ST. LOUIS – Tom Hildebrand brought 50 signs supporting Donald Trump and Mike Pence to Washington University ahead of the second presidential debate on Sunday. Within a couple of hours, those signs were gone.

Most of the Wash U students in attendance were holding Hillary Clinton “stronger together” signs outside the Danforth University Center. But Hildebrand, a Wash U graduate student from Alton, Illinois, said most of Trump’s supporters on college campuses are “quiet supporters.” He says he thinks Trump supporters took the signs, but didn’t want to be seen in public with them.

“They stay quiet due to a media spin,” Hildebrand said. “I can’t turn on Saturday Night Live without seeing a joke. I can’t go to Reddit without seeing a joke about Trump at the top of the page. It’s about a negative stigma affiliated with his supporters.”

During the week leading up to the debate, Wash U College Republicans announced they would not be supporting Donald Trump in the election. Zach Persing, a sophomore from Livingston, New Jersey, and the policy coordinator for the organization, said the group had numerous disagreements with Trump and could not come to endorse the Republican nominee.

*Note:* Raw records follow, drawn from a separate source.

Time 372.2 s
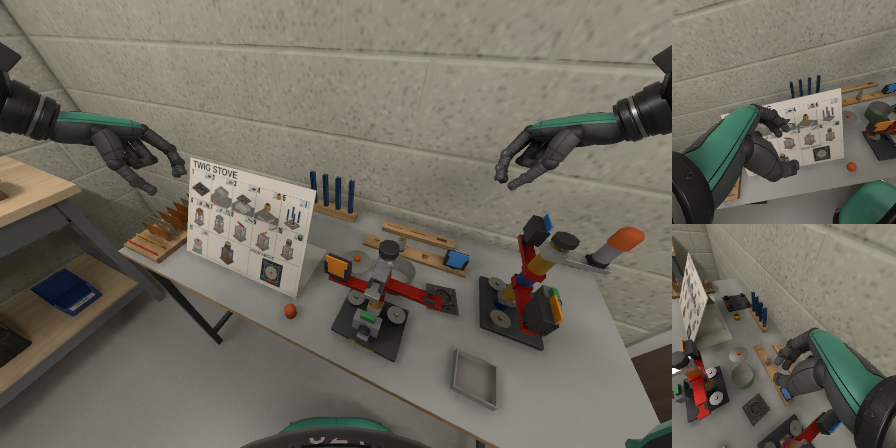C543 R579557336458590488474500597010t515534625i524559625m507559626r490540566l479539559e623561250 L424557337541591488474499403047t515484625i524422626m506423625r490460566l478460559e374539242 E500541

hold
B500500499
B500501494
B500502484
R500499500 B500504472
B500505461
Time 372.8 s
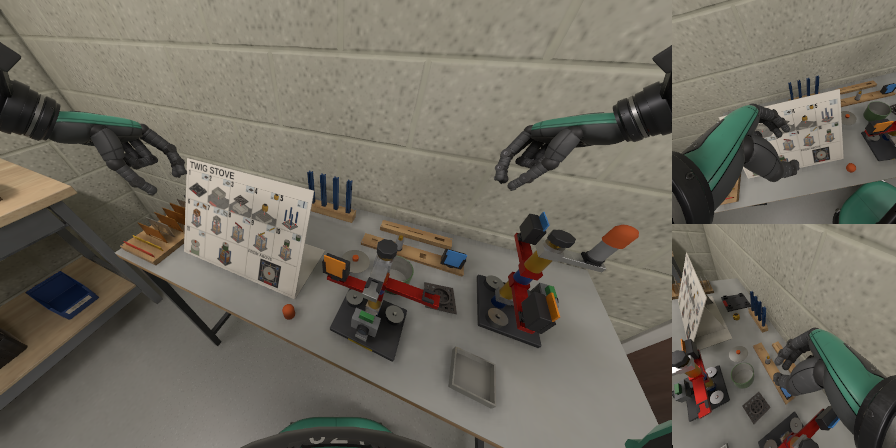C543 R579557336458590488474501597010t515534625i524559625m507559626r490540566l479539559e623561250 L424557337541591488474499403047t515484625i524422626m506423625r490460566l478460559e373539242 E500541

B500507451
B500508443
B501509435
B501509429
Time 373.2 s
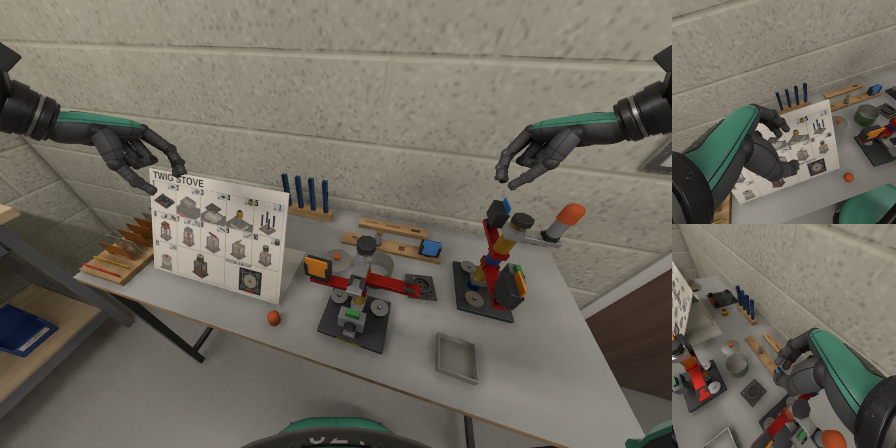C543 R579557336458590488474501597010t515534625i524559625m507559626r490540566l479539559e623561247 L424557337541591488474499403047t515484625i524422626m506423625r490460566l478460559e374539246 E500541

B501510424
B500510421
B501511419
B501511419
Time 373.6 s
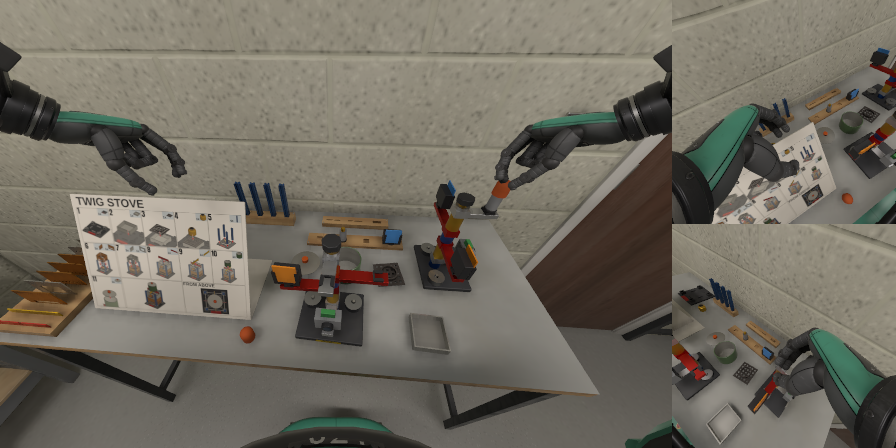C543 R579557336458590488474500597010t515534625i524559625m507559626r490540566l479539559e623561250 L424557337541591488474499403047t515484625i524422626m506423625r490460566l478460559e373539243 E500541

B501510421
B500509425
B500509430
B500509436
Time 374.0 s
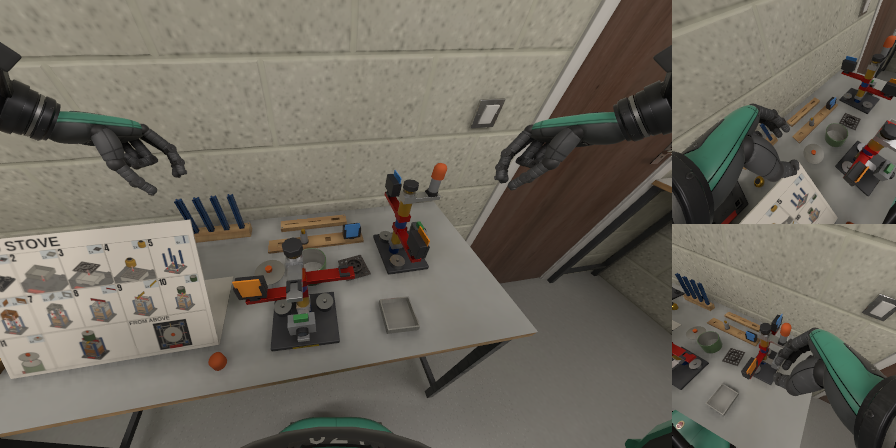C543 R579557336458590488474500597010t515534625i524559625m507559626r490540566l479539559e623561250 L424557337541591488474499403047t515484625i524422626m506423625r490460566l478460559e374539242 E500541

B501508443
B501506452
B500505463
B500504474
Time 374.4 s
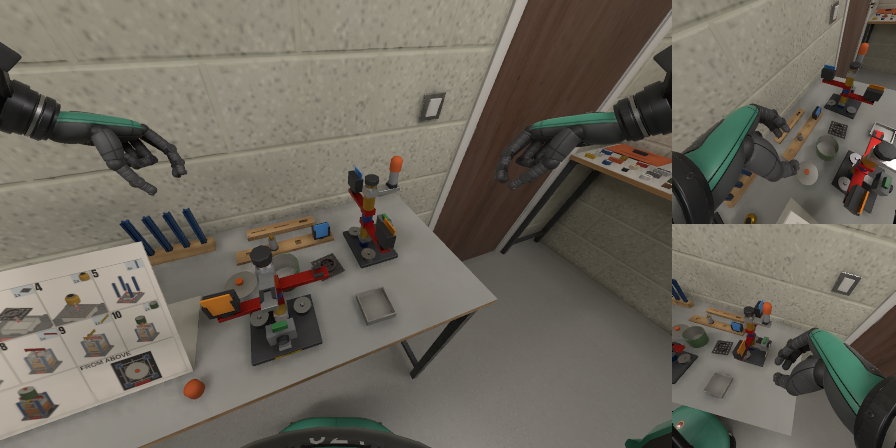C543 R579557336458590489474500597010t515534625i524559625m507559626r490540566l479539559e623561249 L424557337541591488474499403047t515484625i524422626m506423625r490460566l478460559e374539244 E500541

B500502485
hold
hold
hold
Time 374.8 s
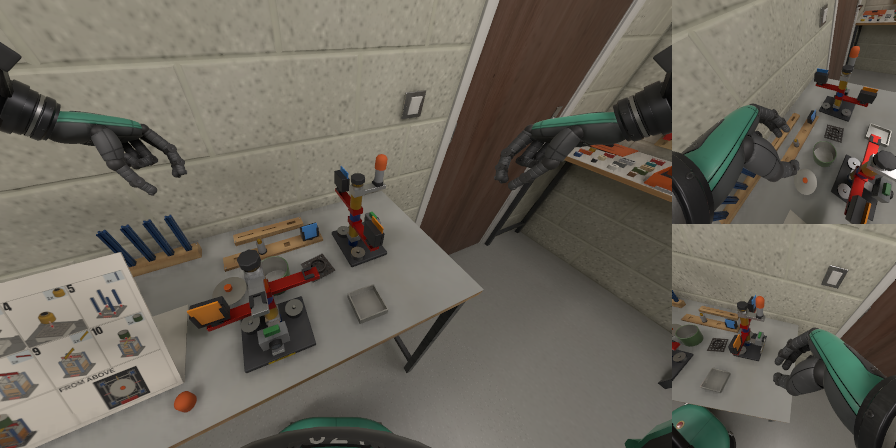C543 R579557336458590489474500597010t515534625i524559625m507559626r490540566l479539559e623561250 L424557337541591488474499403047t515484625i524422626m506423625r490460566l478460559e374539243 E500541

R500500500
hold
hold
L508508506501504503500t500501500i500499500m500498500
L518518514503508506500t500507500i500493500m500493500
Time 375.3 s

“We don’t think he represents mainstream conservatism regardless of whether you’re on the more conservative end of that spectrum or if you’re on the more moderate,” Persing said. “That being said, we would have been able to overcome many policy differences if we thought he was a good, decent, honorable man who was capable of serving as president of the United States. But his actions over the course of the last year have led us to conclude otherwise.”

Hildebrand said he spoke with College Republicans the night Trump secured the nomination last summer, but the campus organization decided instead to “be establishment.”

“That is a very poor decision in this political climate, Hildebrand said. “Being an establishment member is not something you want to hold yourself to when the anti-establishment Bernie Sanders got so many young people to support him.”

Young voters on college campuses should vote for Trump, Hildebrand added, because he is the “only candidate who has talked about rebuilding American infrastructure.”

“We’ve all grown up in the age of the Iraq War. We’ve all grown up in the age of seeing the U.S. Army building things like water treatment plants and helping shore up dams in Iraq and Afghanistan while our own infrastructure falls apart. Ultimately to guarantee a better life for American citizens we are going to need to start rebuilding our infrastructure.”

Zach Persing said college Republicans put an emphasis on national security, but Trump does not have any clear policy on how to improve the safety of Americans.

“We’re going to be watching the debate with profound sadness because unless something shocking happens, neither candidate is going to articulate a conservative view for America and that’s very disappointing to us,” Persing said.